Zain-Jiang commented 1 year ago

Is the pre-trained ckpt placed in the hparams['work_dir']?

Linghuxc commented 1 year ago

@Zain-Jiang Yes, I set the hparams['work_dir'] is checkpoints/spec_denoiser/model_ckpt_steps_2168000.ckpt. keyError:model is still exists.

Linghuxc commented 1 year ago

When I debug it, the value of model_name is'model', which does not contain '.', and the code findsmodel_name in the dictionary state_dict.

if checkpoint is not None:
        state_dict = checkpoint["state_dict"]
        if len([k for k in state_dict.keys() if '.' in k]) > 0:
            state_dict = {k[len(model_name) + 1:]: v for k, v in state_dict.items()
                          if k.startswith(f'{model_name}.')}
        else:
            if '.' not in model_name:
                state_dict = state_dict[model_name]
            else:
                base_model_name = model_name.split('.')[0]
                rest_model_name = model_name[len(base_model_name) + 1:]
                state_dict = {
                    k[len(rest_model_name) + 1:]: v for k, v in state_dict[base_model_name].items()
                    if k.startswith(f'{rest_model_name}.')}

However, the value "model" is not included in state_dict image

and It seems that setting work_dir in config.yaml doesn't work because work_dir is automatically set to checkpoints/"--exp_name" in hparams.py

Zain-Jiang commented 1 year ago

@Linghuxc hh, I find the reason.

The FluentSpeech model we provide is in the following link https://drive.google.com/drive/folders/1saqpWc4vrSgUZvRvHkf2QbwWSikMTyoo?usp=sharing, and the checkpoint's name is model_ckpt_steps_568000.ckpt.
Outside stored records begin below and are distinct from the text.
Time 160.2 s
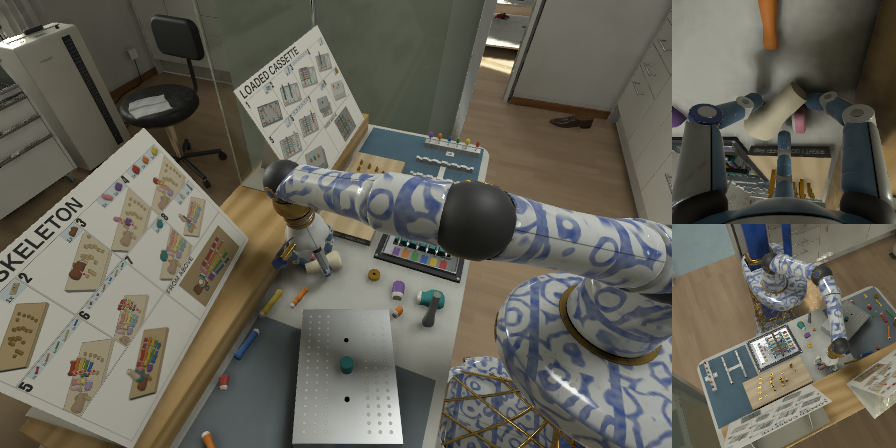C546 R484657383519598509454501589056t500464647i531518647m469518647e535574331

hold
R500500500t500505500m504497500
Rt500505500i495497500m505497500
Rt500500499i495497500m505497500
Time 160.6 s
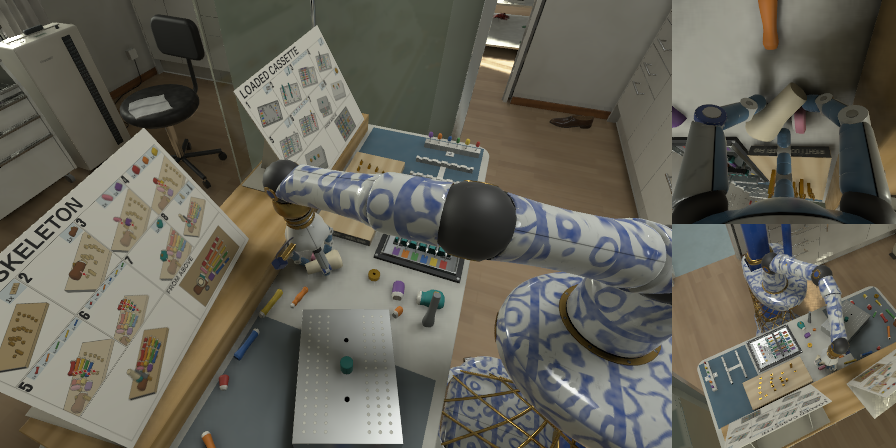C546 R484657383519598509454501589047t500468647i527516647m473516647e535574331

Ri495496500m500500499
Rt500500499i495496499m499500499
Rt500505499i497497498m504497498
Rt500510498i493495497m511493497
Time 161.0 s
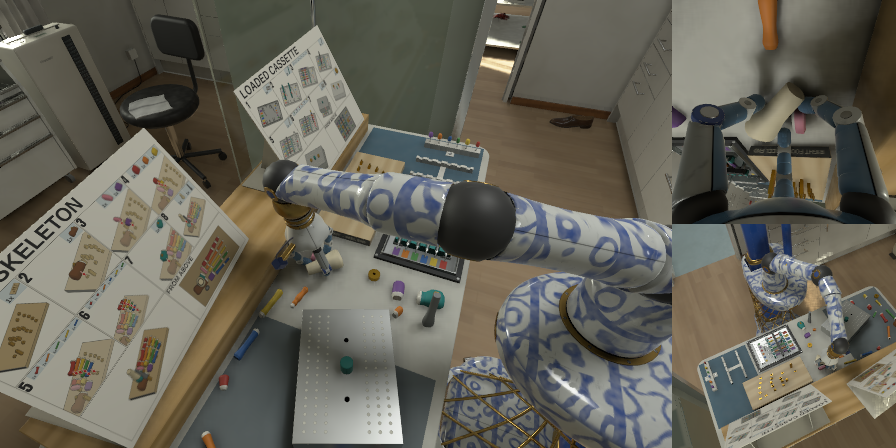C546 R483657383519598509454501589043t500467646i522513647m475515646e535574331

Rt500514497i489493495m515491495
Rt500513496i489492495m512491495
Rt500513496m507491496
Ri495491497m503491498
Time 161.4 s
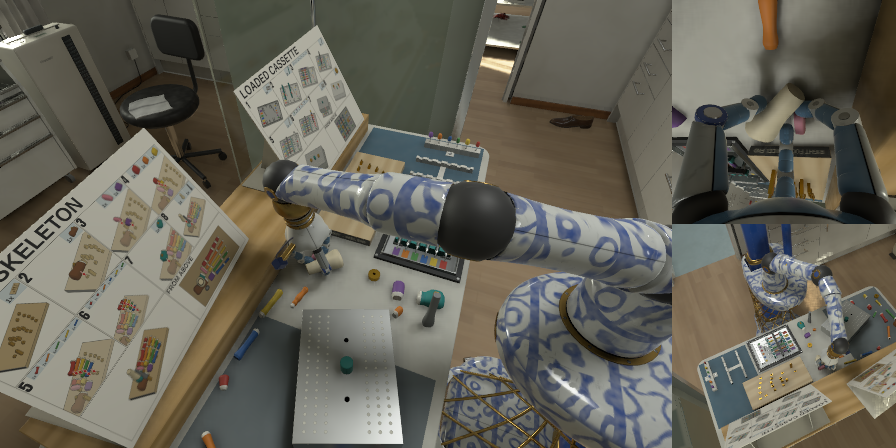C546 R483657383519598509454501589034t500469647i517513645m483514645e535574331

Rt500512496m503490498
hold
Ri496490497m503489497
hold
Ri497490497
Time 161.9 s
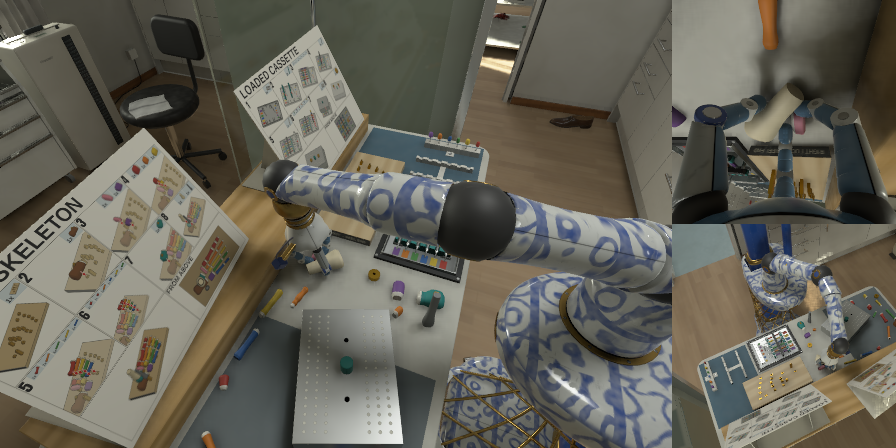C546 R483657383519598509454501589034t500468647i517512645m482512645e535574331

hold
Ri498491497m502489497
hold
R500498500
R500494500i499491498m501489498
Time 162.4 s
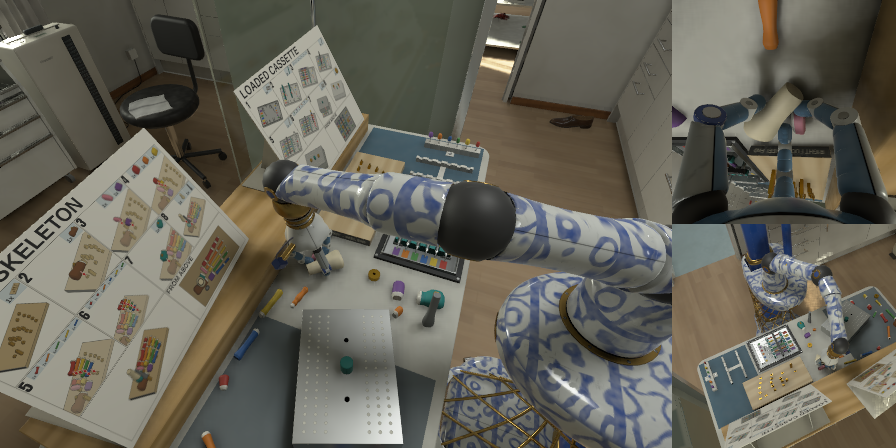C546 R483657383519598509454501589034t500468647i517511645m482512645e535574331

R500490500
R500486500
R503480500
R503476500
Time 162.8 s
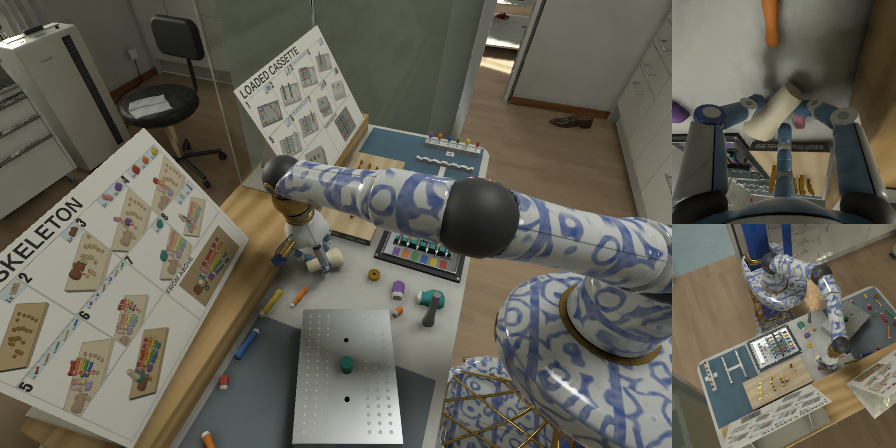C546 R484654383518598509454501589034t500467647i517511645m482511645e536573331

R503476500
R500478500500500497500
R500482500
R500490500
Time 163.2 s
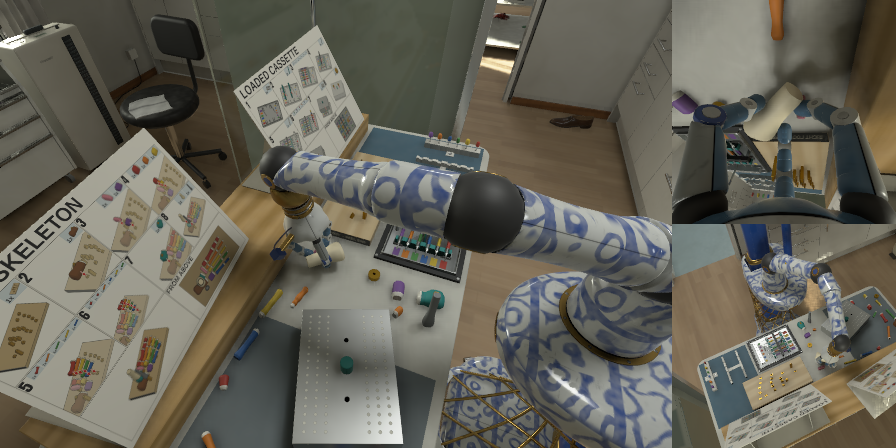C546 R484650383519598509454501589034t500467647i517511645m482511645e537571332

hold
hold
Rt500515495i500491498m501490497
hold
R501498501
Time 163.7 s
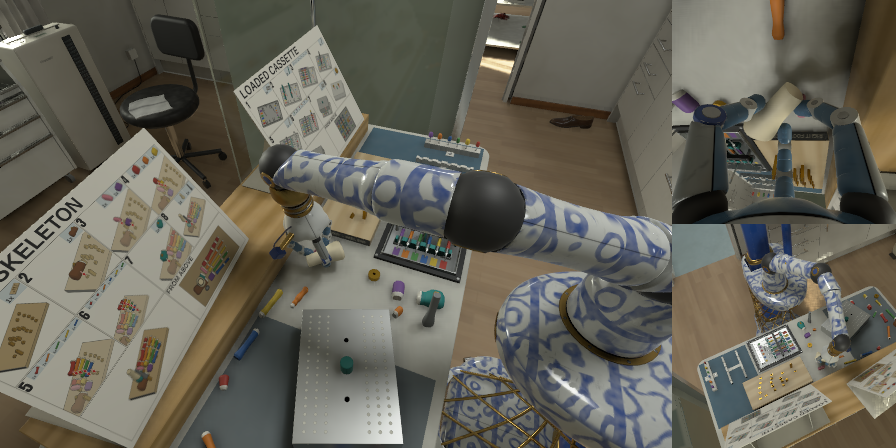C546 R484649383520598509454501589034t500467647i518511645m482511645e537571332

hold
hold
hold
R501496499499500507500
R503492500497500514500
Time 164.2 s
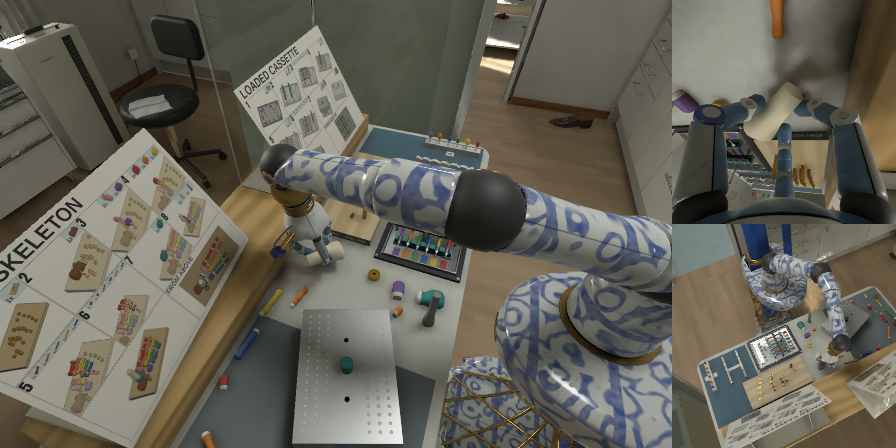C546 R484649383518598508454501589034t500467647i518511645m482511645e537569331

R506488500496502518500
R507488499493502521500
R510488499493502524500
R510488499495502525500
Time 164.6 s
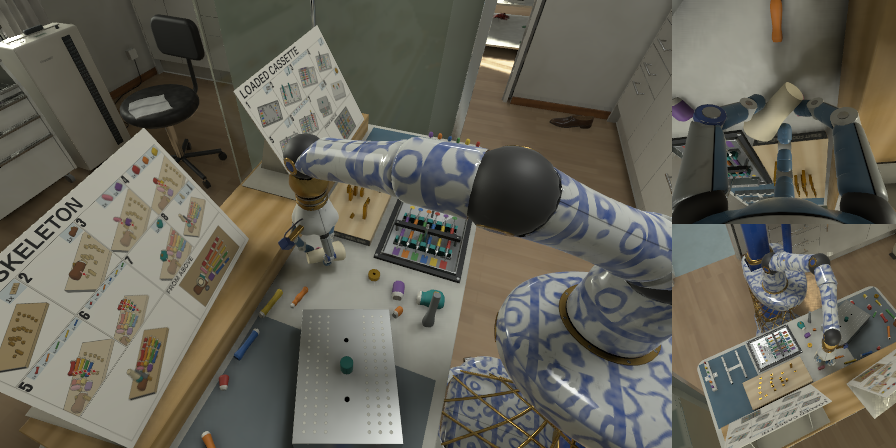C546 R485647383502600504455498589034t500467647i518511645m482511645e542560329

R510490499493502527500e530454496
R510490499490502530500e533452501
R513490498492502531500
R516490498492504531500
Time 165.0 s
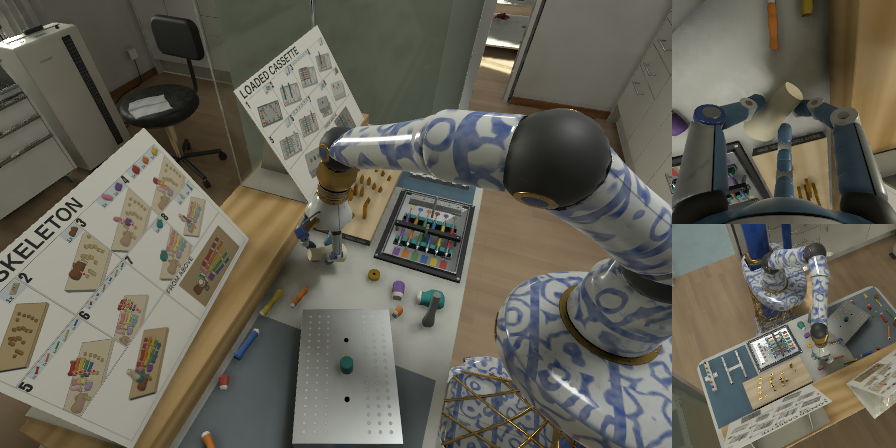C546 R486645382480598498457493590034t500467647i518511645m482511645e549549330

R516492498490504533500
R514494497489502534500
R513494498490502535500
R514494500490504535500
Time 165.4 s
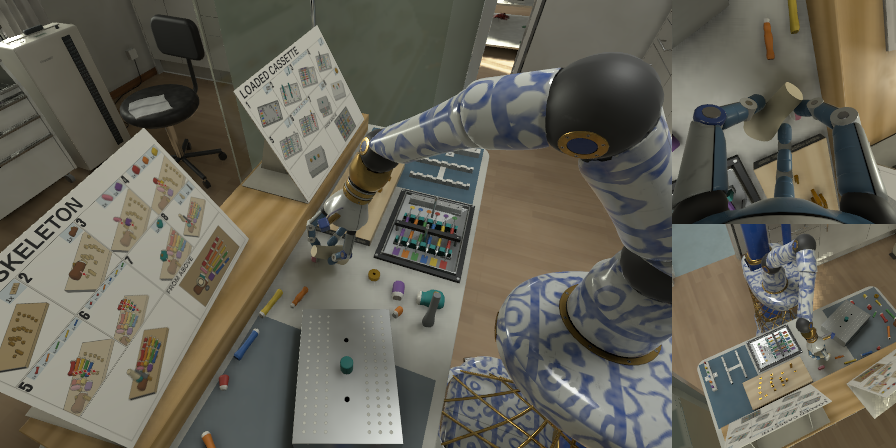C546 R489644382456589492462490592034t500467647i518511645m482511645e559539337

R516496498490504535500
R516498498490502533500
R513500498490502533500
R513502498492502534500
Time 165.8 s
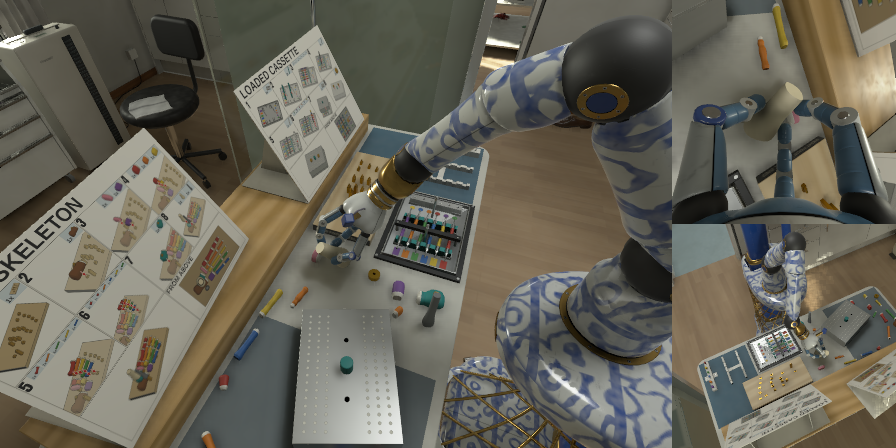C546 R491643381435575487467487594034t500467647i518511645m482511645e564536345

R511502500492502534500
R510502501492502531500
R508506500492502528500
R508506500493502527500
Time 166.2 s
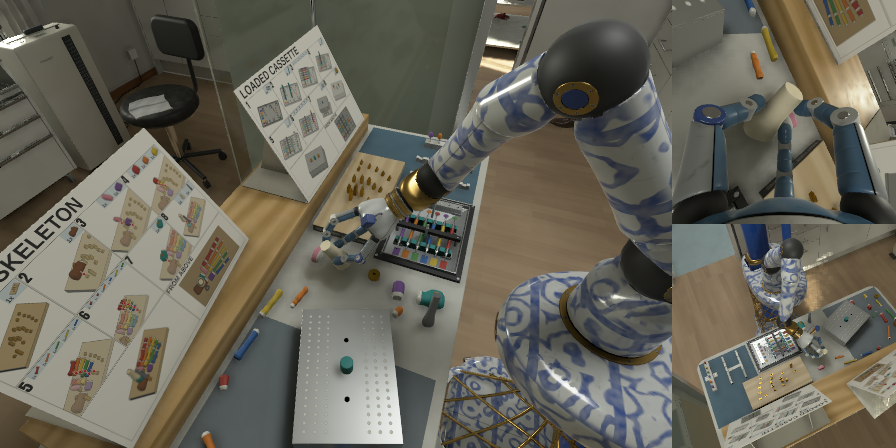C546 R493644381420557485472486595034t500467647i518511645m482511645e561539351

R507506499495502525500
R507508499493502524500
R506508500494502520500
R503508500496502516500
Runing the inference code also needs a pre-trained HifiGAN Vocoder provided in https://drive.google.com/drive/folders/1n_0tROauyiAYGUDbmoQ__eqyT_G4RvjN?usp=sharing, and the checkpoint's name is model_ckpt_steps_2168000.ckpt.

Perhaps you have loaded HifiGAN to FluentSpeech.

FluentSpeech is used to edit the mel-spec and HifiGAN is the vocoder we used to transform mel-spec to wavform. I'm sure that if you load the model correctly, you can freely enjoy the beauty of speech editing.

Linghuxc commented 1 year ago

@Zain-Jiang Oh! yes,I loaded the model incorrectly! Now I can successfully generate the edited audio. Thank you very much for your help! I am very sorry to delay your time due to my negligence!